Landstar System Future Earnings Per Share Growth
Risks
What could happen that would invalidate this narrative?- The persistent low rate-per-load environment and readily available truck capacity have led to ongoing BCO (independent contractor) turnover and slightly declining truck counts, indicating potential long-term softness in demand, which could limit revenue and earnings growth.
- Rising insurance and claims costs-including increased severity of truck accidents, higher cargo claim severity, and unfavorable prior-year claim development-are inflating operating expenses and directly compressing net margins.
- The company's exposure to cyclical sectors such as automotive and building products, both of which experienced notable year-over-year volume declines and remain impacted by macroeconomic factors like high interest rates and tariff uncertainty, introduces ongoing revenue volatility and downside risk to future earnings.
- Heavy reliance on select large customers and end markets in segments like Substitute Line Haul-where a small number of shippers can materially impact results-makes Landstar vulnerable to shifts in customer behavior or insourcing, increasing the risk of abrupt drops in volume and revenue.
- The lack of substantial commentary or evidence of material advancements in proprietary technology leaves Landstar potentially vulnerable to digital disruption by tech-native brokerages, which could erode long-term market share, operating leverage, and sustained net margin expansion.
Valuation
How have all the factors above been brought together to estimate a fair value?- The analysts have a consensus price target of $140.538 for Landstar System based on their expectations of its future earnings growth, profit margins and other risk factors. However, there is a degree of disagreement amongst analysts, with the most bullish reporting a price target of $162.0, and the most bearish reporting a price target of just $123.0.
- In order for you to agree with the analyst's consensus, you'd need to believe that by 2028, revenues will be $5.8 billion, earnings will come to $270.5 million, and it would be trading on a PE ratio of 20.9x, assuming you use a discount rate of 7.9%.
- Given the current share price of $130.94, the analyst price target of $140.54 is 6.8% higher. The relatively low difference between the current share price and the analyst consensus price target indicates that they believe on average, the company is fairly priced.
- We always encourage you to reach your own conclusions though. So sense check these analyst numbers against your own assumptions and expectations based on your understanding of the business and what you believe is probable.
How well do narratives help inform your perspective?
Disclaimer
AnalystConsensusTarget is a tool utilizing a Large Language Model (LLM) that ingests data on consensus price targets, forecasted revenue and earnings figures, as well as the transcripts of earnings calls to produce qualitative analysis.

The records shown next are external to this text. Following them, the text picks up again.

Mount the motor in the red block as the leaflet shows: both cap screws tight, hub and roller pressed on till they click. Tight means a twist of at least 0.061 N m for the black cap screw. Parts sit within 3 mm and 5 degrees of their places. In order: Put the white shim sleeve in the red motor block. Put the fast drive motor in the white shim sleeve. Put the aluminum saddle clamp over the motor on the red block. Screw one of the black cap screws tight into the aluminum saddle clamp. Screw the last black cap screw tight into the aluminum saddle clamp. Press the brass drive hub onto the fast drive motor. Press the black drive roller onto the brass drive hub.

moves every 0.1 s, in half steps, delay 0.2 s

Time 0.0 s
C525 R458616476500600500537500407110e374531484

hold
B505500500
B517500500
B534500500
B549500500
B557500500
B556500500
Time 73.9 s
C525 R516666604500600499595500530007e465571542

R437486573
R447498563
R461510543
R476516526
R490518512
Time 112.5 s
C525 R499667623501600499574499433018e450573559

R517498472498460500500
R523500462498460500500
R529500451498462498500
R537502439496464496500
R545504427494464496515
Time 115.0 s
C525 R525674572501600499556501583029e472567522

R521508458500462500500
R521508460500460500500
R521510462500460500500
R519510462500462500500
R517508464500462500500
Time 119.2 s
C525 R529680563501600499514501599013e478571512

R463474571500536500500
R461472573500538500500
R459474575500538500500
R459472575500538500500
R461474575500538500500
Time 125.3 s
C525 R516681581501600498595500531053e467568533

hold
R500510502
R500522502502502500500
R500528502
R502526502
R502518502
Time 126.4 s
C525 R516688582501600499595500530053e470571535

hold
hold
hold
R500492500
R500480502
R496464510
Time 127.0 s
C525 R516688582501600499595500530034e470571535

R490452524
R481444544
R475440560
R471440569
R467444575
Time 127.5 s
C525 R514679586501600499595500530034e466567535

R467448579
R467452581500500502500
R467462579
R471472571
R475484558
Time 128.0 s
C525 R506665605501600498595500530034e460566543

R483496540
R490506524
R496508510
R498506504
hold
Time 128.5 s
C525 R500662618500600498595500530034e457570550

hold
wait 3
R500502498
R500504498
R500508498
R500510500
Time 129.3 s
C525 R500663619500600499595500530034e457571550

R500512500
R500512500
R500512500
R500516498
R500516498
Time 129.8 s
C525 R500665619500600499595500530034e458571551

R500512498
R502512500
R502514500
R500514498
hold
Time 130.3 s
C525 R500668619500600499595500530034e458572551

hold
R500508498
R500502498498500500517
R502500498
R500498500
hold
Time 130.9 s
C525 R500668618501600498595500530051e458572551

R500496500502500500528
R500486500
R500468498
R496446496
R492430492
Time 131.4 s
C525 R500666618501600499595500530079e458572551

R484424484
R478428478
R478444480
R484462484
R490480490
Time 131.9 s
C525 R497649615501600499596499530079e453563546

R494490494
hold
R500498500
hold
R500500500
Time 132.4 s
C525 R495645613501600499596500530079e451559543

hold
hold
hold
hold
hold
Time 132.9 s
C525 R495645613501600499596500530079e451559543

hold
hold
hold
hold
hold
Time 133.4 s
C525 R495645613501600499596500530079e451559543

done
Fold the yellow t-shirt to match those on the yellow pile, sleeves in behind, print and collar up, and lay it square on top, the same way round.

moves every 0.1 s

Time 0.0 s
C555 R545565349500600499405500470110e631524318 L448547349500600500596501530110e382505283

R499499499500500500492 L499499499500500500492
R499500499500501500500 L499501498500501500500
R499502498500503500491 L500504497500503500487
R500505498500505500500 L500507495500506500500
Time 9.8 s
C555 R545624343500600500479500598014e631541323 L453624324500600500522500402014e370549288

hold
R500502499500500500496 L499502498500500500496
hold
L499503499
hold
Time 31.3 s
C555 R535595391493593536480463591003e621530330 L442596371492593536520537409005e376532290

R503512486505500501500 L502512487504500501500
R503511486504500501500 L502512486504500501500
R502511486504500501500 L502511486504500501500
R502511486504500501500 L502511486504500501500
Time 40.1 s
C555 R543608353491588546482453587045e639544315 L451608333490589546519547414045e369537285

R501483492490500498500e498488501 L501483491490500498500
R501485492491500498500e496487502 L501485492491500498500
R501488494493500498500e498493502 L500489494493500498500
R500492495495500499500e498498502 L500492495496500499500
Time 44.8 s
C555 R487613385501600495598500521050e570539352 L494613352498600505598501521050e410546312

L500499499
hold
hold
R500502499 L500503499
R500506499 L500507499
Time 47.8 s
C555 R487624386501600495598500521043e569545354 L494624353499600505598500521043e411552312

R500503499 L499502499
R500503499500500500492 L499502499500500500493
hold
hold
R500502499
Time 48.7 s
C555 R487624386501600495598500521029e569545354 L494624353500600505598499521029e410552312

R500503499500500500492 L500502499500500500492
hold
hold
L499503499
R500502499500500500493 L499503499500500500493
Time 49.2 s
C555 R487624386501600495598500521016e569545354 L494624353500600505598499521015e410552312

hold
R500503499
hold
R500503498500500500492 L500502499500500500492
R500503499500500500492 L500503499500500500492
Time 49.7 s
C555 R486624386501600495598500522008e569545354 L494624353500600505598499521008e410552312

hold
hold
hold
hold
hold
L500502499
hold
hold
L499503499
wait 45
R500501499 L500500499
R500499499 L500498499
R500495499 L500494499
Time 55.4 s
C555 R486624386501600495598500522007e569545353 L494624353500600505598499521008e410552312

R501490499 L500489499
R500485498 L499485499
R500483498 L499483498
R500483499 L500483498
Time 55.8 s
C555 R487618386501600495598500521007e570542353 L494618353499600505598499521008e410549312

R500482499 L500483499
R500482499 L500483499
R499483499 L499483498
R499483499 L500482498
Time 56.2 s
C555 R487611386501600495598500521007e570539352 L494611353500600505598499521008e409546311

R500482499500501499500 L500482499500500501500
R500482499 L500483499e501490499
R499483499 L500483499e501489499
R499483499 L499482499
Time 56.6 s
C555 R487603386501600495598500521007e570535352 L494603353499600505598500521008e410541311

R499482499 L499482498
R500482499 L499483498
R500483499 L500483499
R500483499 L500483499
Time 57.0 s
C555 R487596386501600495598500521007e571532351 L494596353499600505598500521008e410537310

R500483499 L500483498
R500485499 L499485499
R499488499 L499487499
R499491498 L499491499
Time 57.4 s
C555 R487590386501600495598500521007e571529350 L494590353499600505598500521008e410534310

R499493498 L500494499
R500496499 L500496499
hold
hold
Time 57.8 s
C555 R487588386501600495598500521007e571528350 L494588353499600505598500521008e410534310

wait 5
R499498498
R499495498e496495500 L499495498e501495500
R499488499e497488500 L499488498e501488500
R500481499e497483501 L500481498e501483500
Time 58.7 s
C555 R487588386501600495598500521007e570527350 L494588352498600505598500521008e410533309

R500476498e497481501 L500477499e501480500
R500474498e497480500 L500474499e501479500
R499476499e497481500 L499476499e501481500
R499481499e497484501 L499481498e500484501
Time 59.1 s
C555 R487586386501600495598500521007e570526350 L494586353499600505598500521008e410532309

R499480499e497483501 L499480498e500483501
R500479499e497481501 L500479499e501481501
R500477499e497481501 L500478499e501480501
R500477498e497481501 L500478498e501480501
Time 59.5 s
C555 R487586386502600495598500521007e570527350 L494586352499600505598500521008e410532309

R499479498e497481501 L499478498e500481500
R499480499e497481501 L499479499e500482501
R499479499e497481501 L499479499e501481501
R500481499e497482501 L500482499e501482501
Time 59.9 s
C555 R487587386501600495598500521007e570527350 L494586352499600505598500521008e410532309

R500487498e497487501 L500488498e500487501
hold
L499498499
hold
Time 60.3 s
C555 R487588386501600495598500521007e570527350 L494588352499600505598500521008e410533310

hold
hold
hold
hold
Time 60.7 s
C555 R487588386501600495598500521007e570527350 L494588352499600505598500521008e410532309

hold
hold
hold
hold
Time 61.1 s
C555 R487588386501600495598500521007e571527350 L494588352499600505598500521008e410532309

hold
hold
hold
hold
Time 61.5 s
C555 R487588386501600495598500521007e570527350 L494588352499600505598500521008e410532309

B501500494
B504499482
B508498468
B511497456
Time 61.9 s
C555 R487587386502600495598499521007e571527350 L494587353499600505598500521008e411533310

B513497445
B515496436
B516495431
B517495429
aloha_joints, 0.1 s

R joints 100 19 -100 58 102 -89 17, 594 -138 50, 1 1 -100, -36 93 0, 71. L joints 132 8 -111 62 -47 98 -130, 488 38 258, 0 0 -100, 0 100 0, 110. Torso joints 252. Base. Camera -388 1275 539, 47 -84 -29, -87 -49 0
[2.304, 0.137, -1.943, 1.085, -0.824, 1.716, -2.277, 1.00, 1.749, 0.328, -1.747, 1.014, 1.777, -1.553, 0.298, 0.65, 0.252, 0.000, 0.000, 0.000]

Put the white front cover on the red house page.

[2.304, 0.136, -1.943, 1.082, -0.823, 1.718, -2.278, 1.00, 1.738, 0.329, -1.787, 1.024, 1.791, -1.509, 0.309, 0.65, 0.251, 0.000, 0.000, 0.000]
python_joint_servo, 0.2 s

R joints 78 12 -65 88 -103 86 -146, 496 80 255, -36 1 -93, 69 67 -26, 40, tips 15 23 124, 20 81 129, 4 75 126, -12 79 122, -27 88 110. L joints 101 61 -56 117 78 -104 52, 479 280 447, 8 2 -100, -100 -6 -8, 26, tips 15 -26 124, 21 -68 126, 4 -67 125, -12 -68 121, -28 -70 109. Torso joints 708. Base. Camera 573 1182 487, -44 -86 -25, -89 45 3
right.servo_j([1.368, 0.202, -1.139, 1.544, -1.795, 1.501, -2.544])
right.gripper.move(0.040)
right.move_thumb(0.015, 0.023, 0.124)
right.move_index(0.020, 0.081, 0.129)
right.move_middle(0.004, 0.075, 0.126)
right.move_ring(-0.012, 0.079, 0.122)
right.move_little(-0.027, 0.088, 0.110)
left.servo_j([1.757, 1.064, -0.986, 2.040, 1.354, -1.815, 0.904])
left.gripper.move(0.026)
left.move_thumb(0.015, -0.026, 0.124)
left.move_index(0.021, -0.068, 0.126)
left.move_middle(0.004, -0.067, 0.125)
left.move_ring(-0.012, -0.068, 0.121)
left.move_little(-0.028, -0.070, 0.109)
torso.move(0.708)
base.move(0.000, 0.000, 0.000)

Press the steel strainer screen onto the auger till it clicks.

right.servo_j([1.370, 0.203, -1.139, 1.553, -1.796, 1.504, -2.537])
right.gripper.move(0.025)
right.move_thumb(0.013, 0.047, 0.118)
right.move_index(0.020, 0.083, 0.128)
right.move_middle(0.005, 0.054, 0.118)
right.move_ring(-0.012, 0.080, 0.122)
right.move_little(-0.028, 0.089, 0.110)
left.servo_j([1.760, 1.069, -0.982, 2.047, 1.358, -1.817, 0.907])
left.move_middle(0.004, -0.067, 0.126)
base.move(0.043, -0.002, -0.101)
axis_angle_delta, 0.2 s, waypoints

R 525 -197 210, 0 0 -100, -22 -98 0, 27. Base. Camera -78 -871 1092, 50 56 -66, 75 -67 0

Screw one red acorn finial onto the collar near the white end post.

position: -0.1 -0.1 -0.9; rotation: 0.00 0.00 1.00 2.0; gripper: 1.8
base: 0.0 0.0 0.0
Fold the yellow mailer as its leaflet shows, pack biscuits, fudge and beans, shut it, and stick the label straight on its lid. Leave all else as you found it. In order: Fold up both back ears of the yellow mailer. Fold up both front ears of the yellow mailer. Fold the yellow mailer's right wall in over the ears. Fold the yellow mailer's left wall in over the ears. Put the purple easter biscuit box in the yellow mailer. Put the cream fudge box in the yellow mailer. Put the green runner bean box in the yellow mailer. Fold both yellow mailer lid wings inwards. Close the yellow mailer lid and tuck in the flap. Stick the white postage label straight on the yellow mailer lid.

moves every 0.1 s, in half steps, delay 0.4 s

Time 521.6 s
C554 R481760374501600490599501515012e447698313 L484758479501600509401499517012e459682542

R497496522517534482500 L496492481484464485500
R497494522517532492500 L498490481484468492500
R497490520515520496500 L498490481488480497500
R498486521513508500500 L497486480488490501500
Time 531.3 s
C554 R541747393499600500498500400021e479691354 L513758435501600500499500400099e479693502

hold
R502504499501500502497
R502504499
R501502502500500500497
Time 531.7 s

The narratives produced by AnalystConsensusTarget are general in nature and are based solely on analyst data and publicly-available material published by the respective companies. These scenarios are not indicative of the company's future performance and are exploratory in nature. Simply Wall St has no position in the company(s) mentioned. Simply Wall St may provide the securities issuer or related entities with website advertising services for a fee, on an arm's length basis. These relationships have no impact on the way we conduct our business, the content we host, or how our content is served to users. The price targets and estimates used are consensus data, and do not constitute a recommendation to buy or sell any stock, and they do not take account of your objectives, or your financial situation. Note that AnalystConsensusTarget's analysis may not factor in the latest price-sensitive company announcements or qualitative material.